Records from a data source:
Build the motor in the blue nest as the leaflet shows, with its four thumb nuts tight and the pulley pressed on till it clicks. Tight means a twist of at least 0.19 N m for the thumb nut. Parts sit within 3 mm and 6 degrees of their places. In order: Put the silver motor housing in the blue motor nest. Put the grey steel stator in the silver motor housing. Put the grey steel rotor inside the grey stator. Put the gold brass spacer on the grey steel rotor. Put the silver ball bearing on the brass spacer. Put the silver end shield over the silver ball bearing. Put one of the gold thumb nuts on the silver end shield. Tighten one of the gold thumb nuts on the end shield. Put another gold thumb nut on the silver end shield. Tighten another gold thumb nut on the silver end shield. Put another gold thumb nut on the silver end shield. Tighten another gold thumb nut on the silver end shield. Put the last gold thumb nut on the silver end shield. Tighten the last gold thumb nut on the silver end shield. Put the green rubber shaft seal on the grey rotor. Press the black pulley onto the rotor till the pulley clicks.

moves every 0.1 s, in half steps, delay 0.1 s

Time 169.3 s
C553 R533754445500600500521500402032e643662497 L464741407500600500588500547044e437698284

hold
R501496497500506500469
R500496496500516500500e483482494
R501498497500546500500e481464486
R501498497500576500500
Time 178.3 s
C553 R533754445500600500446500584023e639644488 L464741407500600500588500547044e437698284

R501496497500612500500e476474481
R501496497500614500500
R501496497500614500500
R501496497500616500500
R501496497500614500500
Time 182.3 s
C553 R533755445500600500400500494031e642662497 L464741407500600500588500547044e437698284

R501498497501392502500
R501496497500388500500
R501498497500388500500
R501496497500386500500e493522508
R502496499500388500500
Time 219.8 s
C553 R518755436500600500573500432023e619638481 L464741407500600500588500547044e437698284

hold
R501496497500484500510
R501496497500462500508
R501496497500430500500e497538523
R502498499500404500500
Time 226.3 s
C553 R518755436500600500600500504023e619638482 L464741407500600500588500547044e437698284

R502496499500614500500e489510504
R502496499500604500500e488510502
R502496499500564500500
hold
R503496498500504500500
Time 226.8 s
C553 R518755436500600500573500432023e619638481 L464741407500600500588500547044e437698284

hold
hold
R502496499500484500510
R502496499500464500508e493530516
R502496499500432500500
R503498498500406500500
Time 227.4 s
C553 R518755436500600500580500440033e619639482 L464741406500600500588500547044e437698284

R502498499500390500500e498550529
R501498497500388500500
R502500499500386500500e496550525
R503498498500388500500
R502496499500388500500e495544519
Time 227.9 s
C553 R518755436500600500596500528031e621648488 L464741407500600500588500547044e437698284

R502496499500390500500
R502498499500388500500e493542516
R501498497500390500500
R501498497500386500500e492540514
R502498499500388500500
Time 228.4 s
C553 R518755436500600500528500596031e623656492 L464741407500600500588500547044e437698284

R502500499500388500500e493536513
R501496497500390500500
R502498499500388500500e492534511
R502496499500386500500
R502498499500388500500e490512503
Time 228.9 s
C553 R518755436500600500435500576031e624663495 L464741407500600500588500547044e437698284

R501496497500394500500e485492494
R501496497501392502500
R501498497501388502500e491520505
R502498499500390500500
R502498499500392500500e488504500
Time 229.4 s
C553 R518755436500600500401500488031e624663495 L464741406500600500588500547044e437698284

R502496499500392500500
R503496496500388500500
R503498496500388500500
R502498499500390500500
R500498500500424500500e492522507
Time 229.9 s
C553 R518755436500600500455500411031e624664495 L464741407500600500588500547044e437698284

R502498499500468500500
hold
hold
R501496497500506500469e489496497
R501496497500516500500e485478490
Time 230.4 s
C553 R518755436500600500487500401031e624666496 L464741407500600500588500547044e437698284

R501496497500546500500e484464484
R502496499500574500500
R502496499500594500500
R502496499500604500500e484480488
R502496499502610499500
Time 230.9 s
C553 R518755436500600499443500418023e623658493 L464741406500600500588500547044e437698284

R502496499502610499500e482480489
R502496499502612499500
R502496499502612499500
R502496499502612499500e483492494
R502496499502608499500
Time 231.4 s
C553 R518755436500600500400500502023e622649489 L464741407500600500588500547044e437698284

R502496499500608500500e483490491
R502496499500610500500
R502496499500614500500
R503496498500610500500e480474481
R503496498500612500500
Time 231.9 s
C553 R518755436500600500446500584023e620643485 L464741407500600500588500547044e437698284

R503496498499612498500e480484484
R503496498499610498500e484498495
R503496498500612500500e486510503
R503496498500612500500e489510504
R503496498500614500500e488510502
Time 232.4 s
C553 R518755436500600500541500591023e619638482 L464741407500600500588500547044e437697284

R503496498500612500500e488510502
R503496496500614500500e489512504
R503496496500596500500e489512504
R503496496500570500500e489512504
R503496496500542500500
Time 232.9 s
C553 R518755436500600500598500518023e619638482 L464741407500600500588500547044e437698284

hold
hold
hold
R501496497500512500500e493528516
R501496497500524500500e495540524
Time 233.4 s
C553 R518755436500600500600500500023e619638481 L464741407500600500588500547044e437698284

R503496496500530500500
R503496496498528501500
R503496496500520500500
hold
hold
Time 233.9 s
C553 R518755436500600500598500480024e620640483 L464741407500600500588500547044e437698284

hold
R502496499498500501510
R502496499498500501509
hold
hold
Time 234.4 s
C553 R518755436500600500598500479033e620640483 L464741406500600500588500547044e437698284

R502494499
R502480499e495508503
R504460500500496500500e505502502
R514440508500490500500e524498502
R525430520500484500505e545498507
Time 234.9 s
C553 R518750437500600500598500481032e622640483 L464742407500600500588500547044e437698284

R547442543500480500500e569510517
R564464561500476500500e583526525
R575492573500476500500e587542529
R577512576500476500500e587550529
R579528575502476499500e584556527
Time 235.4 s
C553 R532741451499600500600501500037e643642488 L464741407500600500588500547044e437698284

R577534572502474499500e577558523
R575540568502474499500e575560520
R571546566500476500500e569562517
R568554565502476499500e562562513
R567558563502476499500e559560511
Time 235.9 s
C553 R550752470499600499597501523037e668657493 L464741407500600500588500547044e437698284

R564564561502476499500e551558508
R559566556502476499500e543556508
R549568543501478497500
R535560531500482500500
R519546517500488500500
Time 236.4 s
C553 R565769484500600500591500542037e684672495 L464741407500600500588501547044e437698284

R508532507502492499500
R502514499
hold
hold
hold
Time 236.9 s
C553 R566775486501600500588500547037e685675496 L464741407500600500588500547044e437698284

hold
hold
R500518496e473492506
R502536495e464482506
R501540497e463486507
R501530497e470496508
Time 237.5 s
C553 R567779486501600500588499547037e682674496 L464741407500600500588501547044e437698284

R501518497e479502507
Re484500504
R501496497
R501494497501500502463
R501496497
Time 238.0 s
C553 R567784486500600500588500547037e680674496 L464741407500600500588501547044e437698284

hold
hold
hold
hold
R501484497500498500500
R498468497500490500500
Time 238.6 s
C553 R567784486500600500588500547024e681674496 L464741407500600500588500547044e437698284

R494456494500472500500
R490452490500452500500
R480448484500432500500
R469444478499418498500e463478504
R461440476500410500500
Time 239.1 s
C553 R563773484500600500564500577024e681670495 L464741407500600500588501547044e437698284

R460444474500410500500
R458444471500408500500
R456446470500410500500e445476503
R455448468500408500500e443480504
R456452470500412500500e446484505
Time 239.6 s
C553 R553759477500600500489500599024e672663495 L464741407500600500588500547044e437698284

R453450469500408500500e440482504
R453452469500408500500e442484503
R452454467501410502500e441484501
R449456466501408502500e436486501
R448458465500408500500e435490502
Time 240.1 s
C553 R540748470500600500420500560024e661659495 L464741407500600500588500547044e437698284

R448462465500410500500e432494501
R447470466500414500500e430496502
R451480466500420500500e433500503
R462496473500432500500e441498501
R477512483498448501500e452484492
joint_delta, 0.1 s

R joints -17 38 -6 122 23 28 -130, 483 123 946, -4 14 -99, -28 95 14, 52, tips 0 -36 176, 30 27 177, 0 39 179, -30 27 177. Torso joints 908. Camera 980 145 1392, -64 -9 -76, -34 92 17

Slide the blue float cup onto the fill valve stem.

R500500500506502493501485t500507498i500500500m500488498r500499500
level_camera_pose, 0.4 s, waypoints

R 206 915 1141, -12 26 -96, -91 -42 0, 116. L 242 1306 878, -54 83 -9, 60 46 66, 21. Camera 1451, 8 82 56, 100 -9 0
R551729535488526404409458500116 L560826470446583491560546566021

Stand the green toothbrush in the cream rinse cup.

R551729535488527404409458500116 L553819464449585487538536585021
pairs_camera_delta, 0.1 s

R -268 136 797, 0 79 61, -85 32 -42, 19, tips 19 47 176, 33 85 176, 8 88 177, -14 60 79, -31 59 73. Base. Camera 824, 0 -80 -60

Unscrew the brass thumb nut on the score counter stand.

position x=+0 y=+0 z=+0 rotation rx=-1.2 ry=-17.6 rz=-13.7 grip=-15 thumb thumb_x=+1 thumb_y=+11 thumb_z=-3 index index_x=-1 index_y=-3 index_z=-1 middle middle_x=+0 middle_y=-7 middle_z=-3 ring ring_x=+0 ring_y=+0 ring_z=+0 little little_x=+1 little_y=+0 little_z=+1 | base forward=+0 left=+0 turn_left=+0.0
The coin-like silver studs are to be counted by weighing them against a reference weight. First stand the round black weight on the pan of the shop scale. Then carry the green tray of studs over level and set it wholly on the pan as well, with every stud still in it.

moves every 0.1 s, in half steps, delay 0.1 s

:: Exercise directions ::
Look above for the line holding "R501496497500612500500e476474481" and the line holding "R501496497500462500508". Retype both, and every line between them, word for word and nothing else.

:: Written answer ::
R501496497500612500500e476474481
R501496497500614500500
R501496497500614500500
R501496497500616500500
R501496497500614500500
Time 182.3 s
C553 R533755445500600500400500494031e642662497 L464741407500600500588500547044e437698284

R501498497501392502500
R501496497500388500500
R501498497500388500500
R501496497500386500500e493522508
R502496499500388500500
Time 219.8 s
C553 R518755436500600500573500432023e619638481 L464741407500600500588500547044e437698284

hold
R501496497500484500510
R501496497500462500508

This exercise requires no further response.